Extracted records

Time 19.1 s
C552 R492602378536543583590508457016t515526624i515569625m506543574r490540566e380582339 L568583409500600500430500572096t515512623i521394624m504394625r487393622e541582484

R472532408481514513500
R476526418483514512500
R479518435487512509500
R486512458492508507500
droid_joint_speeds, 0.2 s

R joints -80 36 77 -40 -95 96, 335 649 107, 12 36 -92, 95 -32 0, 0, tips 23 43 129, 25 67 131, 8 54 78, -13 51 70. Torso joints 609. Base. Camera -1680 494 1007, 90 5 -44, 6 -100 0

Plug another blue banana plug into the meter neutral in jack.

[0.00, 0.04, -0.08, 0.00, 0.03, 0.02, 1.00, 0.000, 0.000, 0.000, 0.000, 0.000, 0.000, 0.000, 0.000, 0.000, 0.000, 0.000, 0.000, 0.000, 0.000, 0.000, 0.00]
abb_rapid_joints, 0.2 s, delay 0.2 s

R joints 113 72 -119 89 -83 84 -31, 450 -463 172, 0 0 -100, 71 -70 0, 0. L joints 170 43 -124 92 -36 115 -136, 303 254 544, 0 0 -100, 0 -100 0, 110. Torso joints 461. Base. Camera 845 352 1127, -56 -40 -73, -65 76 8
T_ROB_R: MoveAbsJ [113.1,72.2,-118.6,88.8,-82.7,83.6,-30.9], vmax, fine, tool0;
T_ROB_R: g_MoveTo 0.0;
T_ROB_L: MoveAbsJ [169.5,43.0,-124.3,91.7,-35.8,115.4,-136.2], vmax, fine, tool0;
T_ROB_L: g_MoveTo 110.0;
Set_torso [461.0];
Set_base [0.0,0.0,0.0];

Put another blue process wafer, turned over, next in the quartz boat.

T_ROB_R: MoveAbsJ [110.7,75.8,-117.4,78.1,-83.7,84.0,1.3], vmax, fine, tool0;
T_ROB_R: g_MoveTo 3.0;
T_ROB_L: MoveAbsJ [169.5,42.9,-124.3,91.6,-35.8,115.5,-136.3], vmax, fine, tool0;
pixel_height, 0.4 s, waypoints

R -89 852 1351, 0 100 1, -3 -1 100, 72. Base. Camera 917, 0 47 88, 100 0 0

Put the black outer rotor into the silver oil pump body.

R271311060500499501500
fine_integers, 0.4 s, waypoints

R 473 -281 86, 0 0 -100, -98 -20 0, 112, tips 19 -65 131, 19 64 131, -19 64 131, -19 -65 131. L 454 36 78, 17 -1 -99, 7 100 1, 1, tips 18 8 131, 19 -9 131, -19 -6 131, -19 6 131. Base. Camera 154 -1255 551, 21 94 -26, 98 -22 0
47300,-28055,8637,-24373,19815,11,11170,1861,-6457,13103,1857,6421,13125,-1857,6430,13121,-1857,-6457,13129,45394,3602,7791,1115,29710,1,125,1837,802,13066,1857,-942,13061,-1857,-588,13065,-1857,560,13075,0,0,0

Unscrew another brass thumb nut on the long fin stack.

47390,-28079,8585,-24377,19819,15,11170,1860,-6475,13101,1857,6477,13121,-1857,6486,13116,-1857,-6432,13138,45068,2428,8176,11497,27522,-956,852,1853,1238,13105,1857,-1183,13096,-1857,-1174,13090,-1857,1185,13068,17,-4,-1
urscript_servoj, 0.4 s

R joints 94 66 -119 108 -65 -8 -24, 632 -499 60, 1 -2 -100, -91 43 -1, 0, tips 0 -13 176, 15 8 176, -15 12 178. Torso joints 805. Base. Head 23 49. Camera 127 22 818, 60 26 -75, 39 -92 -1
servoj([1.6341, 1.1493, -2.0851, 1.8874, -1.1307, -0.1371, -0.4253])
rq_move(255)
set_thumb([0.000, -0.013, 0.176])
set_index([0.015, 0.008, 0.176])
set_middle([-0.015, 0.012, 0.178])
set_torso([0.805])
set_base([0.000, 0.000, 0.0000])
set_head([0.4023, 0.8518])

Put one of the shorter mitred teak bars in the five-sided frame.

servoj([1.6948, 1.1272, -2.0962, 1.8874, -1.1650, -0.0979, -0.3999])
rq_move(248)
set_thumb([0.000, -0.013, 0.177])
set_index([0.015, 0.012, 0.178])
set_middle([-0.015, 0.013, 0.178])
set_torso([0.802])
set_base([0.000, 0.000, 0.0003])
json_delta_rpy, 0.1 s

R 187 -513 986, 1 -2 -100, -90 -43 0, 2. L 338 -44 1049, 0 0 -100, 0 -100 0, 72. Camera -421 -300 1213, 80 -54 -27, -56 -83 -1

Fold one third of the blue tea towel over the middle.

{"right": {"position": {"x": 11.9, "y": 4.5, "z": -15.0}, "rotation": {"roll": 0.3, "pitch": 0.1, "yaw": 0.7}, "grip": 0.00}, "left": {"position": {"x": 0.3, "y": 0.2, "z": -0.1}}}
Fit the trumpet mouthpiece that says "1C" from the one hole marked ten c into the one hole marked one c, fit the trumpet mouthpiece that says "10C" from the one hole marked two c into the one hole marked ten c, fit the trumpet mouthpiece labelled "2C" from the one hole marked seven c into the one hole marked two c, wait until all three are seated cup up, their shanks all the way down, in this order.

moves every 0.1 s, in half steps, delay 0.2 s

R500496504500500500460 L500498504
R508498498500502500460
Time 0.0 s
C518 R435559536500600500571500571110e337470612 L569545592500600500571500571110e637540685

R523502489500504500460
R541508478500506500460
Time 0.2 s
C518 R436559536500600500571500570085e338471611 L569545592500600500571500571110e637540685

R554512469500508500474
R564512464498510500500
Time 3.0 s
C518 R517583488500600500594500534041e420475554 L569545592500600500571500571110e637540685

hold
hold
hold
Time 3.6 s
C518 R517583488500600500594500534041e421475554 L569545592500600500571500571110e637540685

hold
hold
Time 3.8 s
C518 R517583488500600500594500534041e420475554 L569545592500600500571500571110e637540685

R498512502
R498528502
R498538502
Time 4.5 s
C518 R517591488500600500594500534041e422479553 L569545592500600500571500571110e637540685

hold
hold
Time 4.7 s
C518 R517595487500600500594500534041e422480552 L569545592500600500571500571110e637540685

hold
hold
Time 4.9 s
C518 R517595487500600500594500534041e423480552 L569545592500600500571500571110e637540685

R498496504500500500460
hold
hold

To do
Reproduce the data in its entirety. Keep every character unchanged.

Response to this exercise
Time 19.1 s
C552 R492602378536543583590508457016t515526624i515569625m506543574r490540566e380582339 L568583409500600500430500572096t515512623i521394624m504394625r487393622e541582484

R472532408481514513500
R476526418483514512500
R479518435487512509500
R486512458492508507500
droid_joint_speeds, 0.2 s

R joints -80 36 77 -40 -95 96, 335 649 107, 12 36 -92, 95 -32 0, 0, tips 23 43 129, 25 67 131, 8 54 78, -13 51 70. Torso joints 609. Base. Camera -1680 494 1007, 90 5 -44, 6 -100 0

Plug another blue banana plug into the meter neutral in jack.

[0.00, 0.04, -0.08, 0.00, 0.03, 0.02, 1.00, 0.000, 0.000, 0.000, 0.000, 0.000, 0.000, 0.000, 0.000, 0.000, 0.000, 0.000, 0.000, 0.000, 0.000, 0.000, 0.00]
abb_rapid_joints, 0.2 s, delay 0.2 s

R joints 113 72 -119 89 -83 84 -31, 450 -463 172, 0 0 -100, 71 -70 0, 0. L joints 170 43 -124 92 -36 115 -136, 303 254 544, 0 0 -100, 0 -100 0, 110. Torso joints 461. Base. Camera 845 352 1127, -56 -40 -73, -65 76 8
T_ROB_R: MoveAbsJ [113.1,72.2,-118.6,88.8,-82.7,83.6,-30.9], vmax, fine, tool0;
T_ROB_R: g_MoveTo 0.0;
T_ROB_L: MoveAbsJ [169.5,43.0,-124.3,91.7,-35.8,115.4,-136.2], vmax, fine, tool0;
T_ROB_L: g_MoveTo 110.0;
Set_torso [461.0];
Set_base [0.0,0.0,0.0];

Put another blue process wafer, turned over, next in the quartz boat.

T_ROB_R: MoveAbsJ [110.7,75.8,-117.4,78.1,-83.7,84.0,1.3], vmax, fine, tool0;
T_ROB_R: g_MoveTo 3.0;
T_ROB_L: MoveAbsJ [169.5,42.9,-124.3,91.6,-35.8,115.5,-136.3], vmax, fine, tool0;
pixel_height, 0.4 s, waypoints

R -89 852 1351, 0 100 1, -3 -1 100, 72. Base. Camera 917, 0 47 88, 100 0 0

Put the black outer rotor into the silver oil pump body.

R271311060500499501500
fine_integers, 0.4 s, waypoints

R 473 -281 86, 0 0 -100, -98 -20 0, 112, tips 19 -65 131, 19 64 131, -19 64 131, -19 -65 131. L 454 36 78, 17 -1 -99, 7 100 1, 1, tips 18 8 131, 19 -9 131, -19 -6 131, -19 6 131. Base. Camera 154 -1255 551, 21 94 -26, 98 -22 0
47300,-28055,8637,-24373,19815,11,11170,1861,-6457,13103,1857,6421,13125,-1857,6430,13121,-1857,-6457,13129,45394,3602,7791,1115,29710,1,125,1837,802,13066,1857,-942,13061,-1857,-588,13065,-1857,560,13075,0,0,0

Unscrew another brass thumb nut on the long fin stack.

47390,-28079,8585,-24377,19819,15,11170,1860,-6475,13101,1857,6477,13121,-1857,6486,13116,-1857,-6432,13138,45068,2428,8176,11497,27522,-956,852,1853,1238,13105,1857,-1183,13096,-1857,-1174,13090,-1857,1185,13068,17,-4,-1
urscript_servoj, 0.4 s

R joints 94 66 -119 108 -65 -8 -24, 632 -499 60, 1 -2 -100, -91 43 -1, 0, tips 0 -13 176, 15 8 176, -15 12 178. Torso joints 805. Base. Head 23 49. Camera 127 22 818, 60 26 -75, 39 -92 -1
servoj([1.6341, 1.1493, -2.0851, 1.8874, -1.1307, -0.1371, -0.4253])
rq_move(255)
set_thumb([0.000, -0.013, 0.176])
set_index([0.015, 0.008, 0.176])
set_middle([-0.015, 0.012, 0.178])
set_torso([0.805])
set_base([0.000, 0.000, 0.0000])
set_head([0.4023, 0.8518])

Put one of the shorter mitred teak bars in the five-sided frame.

servoj([1.6948, 1.1272, -2.0962, 1.8874, -1.1650, -0.0979, -0.3999])
rq_move(248)
set_thumb([0.000, -0.013, 0.177])
set_index([0.015, 0.012, 0.178])
set_middle([-0.015, 0.013, 0.178])
set_torso([0.802])
set_base([0.000, 0.000, 0.0003])
json_delta_rpy, 0.1 s

R 187 -513 986, 1 -2 -100, -90 -43 0, 2. L 338 -44 1049, 0 0 -100, 0 -100 0, 72. Camera -421 -300 1213, 80 -54 -27, -56 -83 -1

Fold one third of the blue tea towel over the middle.

{"right": {"position": {"x": 11.9, "y": 4.5, "z": -15.0}, "rotation": {"roll": 0.3, "pitch": 0.1, "yaw": 0.7}, "grip": 0.00}, "left": {"position": {"x": 0.3, "y": 0.2, "z": -0.1}}}
Fit the trumpet mouthpiece that says "1C" from the one hole marked ten c into the one hole marked one c, fit the trumpet mouthpiece that says "10C" from the one hole marked two c into the one hole marked ten c, fit the trumpet mouthpiece labelled "2C" from the one hole marked seven c into the one hole marked two c, wait until all three are seated cup up, their shanks all the way down, in this order.

moves every 0.1 s, in half steps, delay 0.2 s

R500496504500500500460 L500498504
R508498498500502500460
Time 0.0 s
C518 R435559536500600500571500571110e337470612 L569545592500600500571500571110e637540685

R523502489500504500460
R541508478500506500460
Time 0.2 s
C518 R436559536500600500571500570085e338471611 L569545592500600500571500571110e637540685

R554512469500508500474
R564512464498510500500
Time 3.0 s
C518 R517583488500600500594500534041e420475554 L569545592500600500571500571110e637540685

hold
hold
hold
Time 3.6 s
C518 R517583488500600500594500534041e421475554 L569545592500600500571500571110e637540685

hold
hold
Time 3.8 s
C518 R517583488500600500594500534041e420475554 L569545592500600500571500571110e637540685

R498512502
R498528502
R498538502
Time 4.5 s
C518 R517591488500600500594500534041e422479553 L569545592500600500571500571110e637540685

hold
hold
Time 4.7 s
C518 R517595487500600500594500534041e422480552 L569545592500600500571500571110e637540685

hold
hold
Time 4.9 s
C518 R517595487500600500594500534041e423480552 L569545592500600500571500571110e637540685

R498496504500500500460
hold
hold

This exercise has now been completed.